Google's AI content advice for publishers chasing visibility
Google's engineering leadership just gave B2B publishers cover to put AI inside the editorial workflow. The brands that act on it will widen their citation lead.
Key takeaways
- Google now actively advises publishers to use AI to add value, not just tolerates it.
- AI used well improves the exact signals (clarity, structure, expertise) that drive citations in AI Overviews and Gemini.
- Multilaterals and financial services have the most to gain: authoritative content that retrieval systems currently cannot parse.
- Generic AI output still loses. Differentiation comes from editorial judgment applied to AI drafts.
What happened
Per Search Engine Journal, Google's Director of Software Engineering, Paul Haahr, told an audience at a recent industry event that publishers should use AI "in the best possible way" to add value, and that this is "something we can advise." The remark came during a discussion of how AI-generated content interacts with Google's ranking systems and AI Overviews.
Haahr's framing is a notable shift in tone. Google spent two years telling publishers it does not penalise AI content per se, only low-quality content. Now a senior engineer is going further: use AI to make the work better, and Google will treat that as a positive signal. The implicit message is that AI assistance, applied well, is becoming the expected baseline, not a risk to manage.
The advice sits inside a broader question publishers keep asking: what does Google actually want when its own answer engine is ingesting their pages to generate AI Overviews and feed Gemini?
Why it matters for your brand
For B2B brands, this is permission to stop treating AI in the editorial workflow as a liability and start treating it as a quality lever. That matters more than it sounds. Most large enterprises, multilaterals, and policy institutions we work with still operate under internal guidelines that effectively discourage AI in content production, written when the reputational risk of a hallucinated stat outweighed the productivity gain. Those guidelines are now out of step with how the platform doing the ranking thinks about the work.
The practical implication for visibility in AI search: Google's AI Overviews and Gemini cite pages that demonstrate expertise, structure, and clarity. AI used well, for outlining, fact-checking against primary sources, tightening prose, generating structured summaries, improves all three. AI used badly, for generating undifferentiated bulk, hurts all three. The gap between brands that figure out the first pattern and brands stuck on the second will widen quickly.
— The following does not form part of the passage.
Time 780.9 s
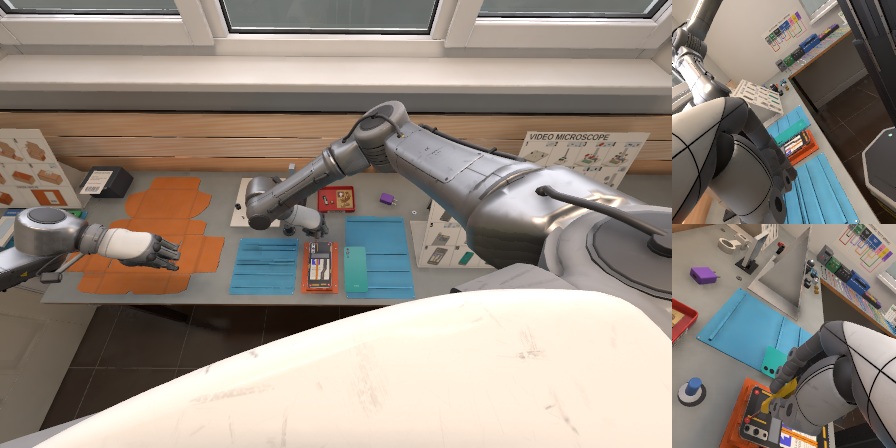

For financial services, the calculation is specific. A global bank's research function publishes hundreds of market notes a year. Most never rank, and almost none get cited in AI answers, because they read like internal memos pushed onto a CMS. AI-assisted editing that adds clear definitions, structured takeaways, and explicit comparisons to prior periods would not dilute the analyst's voice; it would make the page legible to the retrieval layer. The same logic applies to insurer thought leadership and asset manager outlooks.
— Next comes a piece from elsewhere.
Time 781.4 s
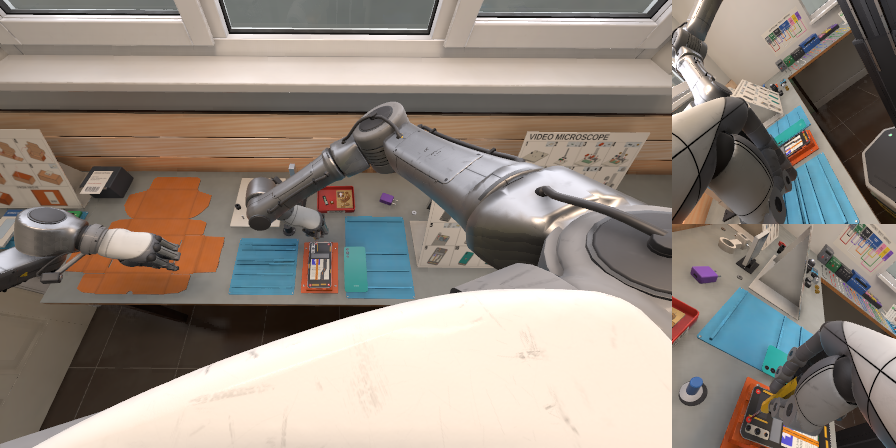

For multilaterals and the UN system, the constraint is different but the opportunity is larger. UNDRR, World Bank groups, OECD: these organisations sit on enormous volumes of authoritative research that LLMs already trust. The bottleneck is surface area and structure, not credibility. AI-assisted production of explainers, FAQ layers, and translated executive summaries is the fastest way to multiply citation surface without diluting the underlying work. Google's signal here removes the last institutional excuse to not do it.
For major industrial groups and philanthropic institutions, the play is reformatting. Annual reports, sustainability disclosures, and policy white papers are written for regulators and boards, not retrieval. AI can convert them into the question-shaped content that AI Overviews actually pull from, without rewriting the underlying claims. A Holcim sustainability metric or a Gates Foundation programme outcome buried on page 47 of a PDF is invisible to Gemini. The same fact, surfaced as a structured answer to "how much has X reduced Y since 2020," is citable.
The risk that remains: Google did not say AI content is safe. It said AI used to add value is advisable. Brands that read this as a green light to scale generic output will lose visibility, not gain it. The differentiation will come from how editorial judgment is applied to AI drafts, not from whether AI is in the workflow at all.
The signal in context
This is the third major signal in 2024 to 2025 that the platforms shaping AI search have shifted from "AI content is suspicious" to "AI content is fine, quality is what we measure." OpenAI's content partnerships with publishers, Anthropic's expanding citation behaviour in Claude, and Google's repeated clarifications on its helpful content system all point the same direction. The competitive question for brands is no longer whether to use AI in production. It is whether the resulting work is better, more structured, and more citable than what competitors are producing with the same tools.
The brands that will win visibility in LLM answers over the next 18 months are the ones rebuilding their content operations around two questions: does this page answer a real question better than anything else on the open web, and is it structured so a retrieval system can extract the answer cleanly. AI is the production lever that makes both feasible at scale. Google's engineering leadership now saying so out loud is the cover that internal teams have been waiting for.